Schröck: Haben wir den Fall dem Landesverwaltungsamt gemeldet. Während ich am Telefonieren war, hat die Frau begonnen, herumzuschreien, sich auf den Boden zu werfen. Sie hat sich ganz extrem gesträubt, bis wir ihr Handschellen angelegt haben. Wir haben sie dann zum Amtsgericht in Frankfurt gefahren. Dort hat ein Richter Haftbefehl erlassen, und wir mussten sie nach Ingelheim ins Gefängnis bringen. Die Fahrt dorthin war wirklich eine Tortur.

Was ist auf der Fahrt passiert?

Schröck: Die Frau hat sich den Kopf angeschlagen. Ich habe sie ganz dicht an mich herangezogen und ihren Kopf und die Hände fixiert. Mein Kollege hat die Füße festgehalten. Das war schon heftig. Sie hat so sehr geschrien, dass sie ohnmächtig geworden ist. Aber es war ein Arzt dabei, der sich gleich um sie gekümmert hat. Der Frau ist nichts passiert.

Wurde sie mittlerweile abgeschoben?

Schröck: Als wir die Frau das zweite Mal abgeholt haben, war sie im Krankenhaus, weil sie in den Hungerstreik getreten ist. Wir sollten sie auf dem Flug nach Rom begleiten. Auf dem Weg zum Flughafen hat sie sich aber das T-Shirt zerrissen. Hat Geldscheine zerrissen. Hat geschrien. Der Pilot entschied wieder, sie nicht mitzunehmen. Daraufhin haben wir die Frau zurück nach Ingelheim in Haft gefahren. Und so komisch das klingt, Rom wollte sie nach dieser Aktion nicht mehr aufnehmen. Die Frau darf in Deutschland bleiben. Aber so etwas kommt nur ganz selten vor.

Wie oft versuchen Abzuschiebende, sich zu widersetzen?

Schröck: Ich habe das in den vergangenen zwei Jahren drei Mal erlebt. Meistens widersetzen sich die Personen nicht, sondern sind nicht zu Hause, wenn wir sie abholen möchten. Gewalt, die sich gegen Polizisten richtet, gibt es sehr selten.

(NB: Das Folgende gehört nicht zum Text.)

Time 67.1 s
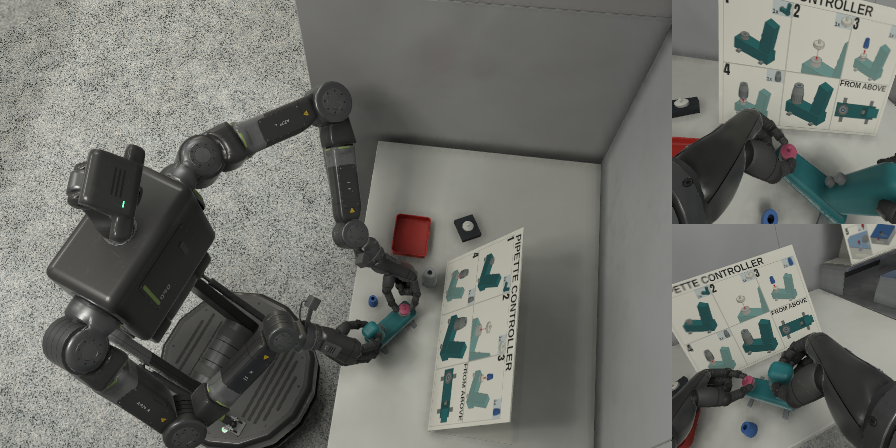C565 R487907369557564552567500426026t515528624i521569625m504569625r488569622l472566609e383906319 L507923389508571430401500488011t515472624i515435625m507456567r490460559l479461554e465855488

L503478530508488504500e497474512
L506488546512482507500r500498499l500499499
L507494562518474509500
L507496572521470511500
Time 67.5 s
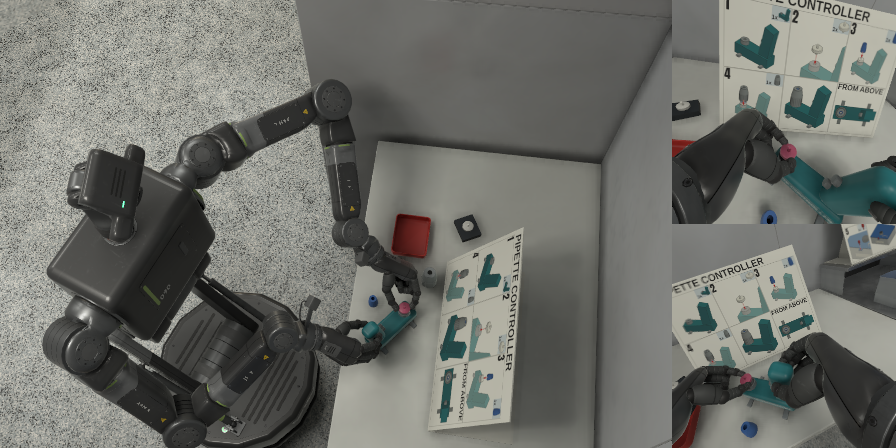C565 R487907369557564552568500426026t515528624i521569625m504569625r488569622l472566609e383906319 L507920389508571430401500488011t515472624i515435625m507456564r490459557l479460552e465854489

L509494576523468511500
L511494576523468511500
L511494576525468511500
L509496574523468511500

Haben Sie manchmal Bedenken, wenn Sie Personen abschieben?

Schröck: Dadurch, dass ich nicht die entscheidende Quelle bin, gehe ich eher positiv mit der Situation um. Ich bin jemand, der das Ganze sehr menschlich sieht, mit viel Empathie. Ich will den Leuten das Gefühl geben, dass sie Menschen sind. Es kommt auch öfter vor, dass sie sich bei mir für die gute Behandlung bedanken. Das gibt einem dann doch ein ganz positives Gefühl mit.

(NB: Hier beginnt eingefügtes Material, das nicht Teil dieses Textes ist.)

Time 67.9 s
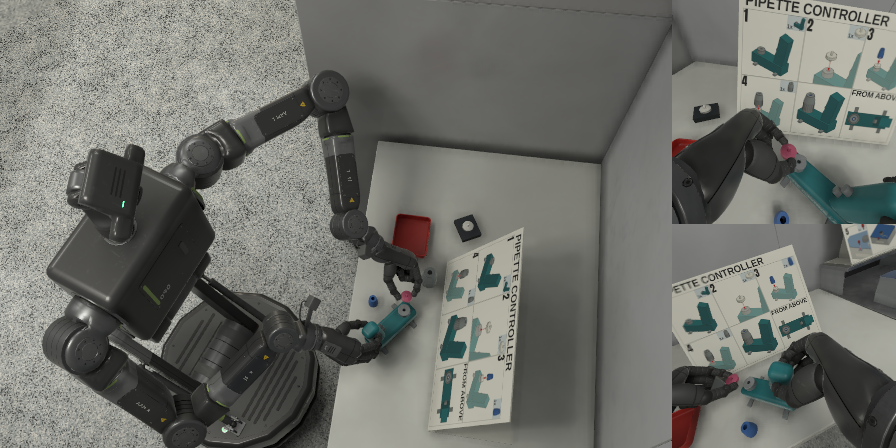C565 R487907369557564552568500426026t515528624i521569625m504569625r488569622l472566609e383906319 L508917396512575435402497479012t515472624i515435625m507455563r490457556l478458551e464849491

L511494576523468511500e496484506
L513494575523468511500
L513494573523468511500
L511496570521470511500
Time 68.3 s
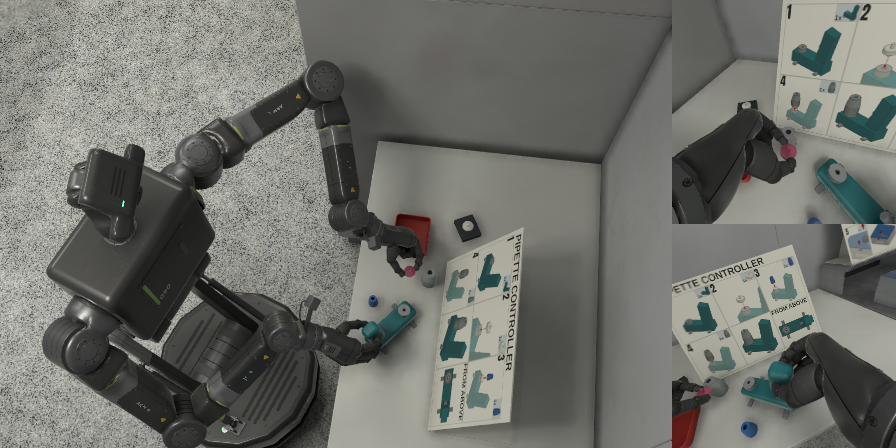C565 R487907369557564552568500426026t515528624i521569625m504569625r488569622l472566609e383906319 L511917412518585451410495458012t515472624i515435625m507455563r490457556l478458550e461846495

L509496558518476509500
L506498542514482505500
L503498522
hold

Wie reagieren die meisten Abzuschiebenden, wenn sie klingeln?

Schröck: Ich wundere mich immer wieder, die Leute gehen doch eher ruhig mit der Situation um. Tränen fließen oft. Aber die meisten sind nicht hysterisch, sondern einfach traurig.

Gibt's Fälle, die Ihnen in Erinnerung bleiben, an die Sie nach Feierabend noch denken?

Schröck: Ja. Der Fall mit der Eritreerin war so einer. Man hinterfragt halt teilweise das System. Ich weiß ja nicht, was die Leute nach der Abschiebung erwartet. Da denke ich schon drüber nach. Aber es macht mich nicht nachdenklich in dem, was ich tue.

Verändert der große Andrang von Flüchtlingen Ihre Arbeit?

Schröck: Im Moment bemerken wir fast gar keine Auswirkungen. Die Registrierung der meisten Flüchtlinge läuft ja noch. Ich denke, die Welle kommt erst.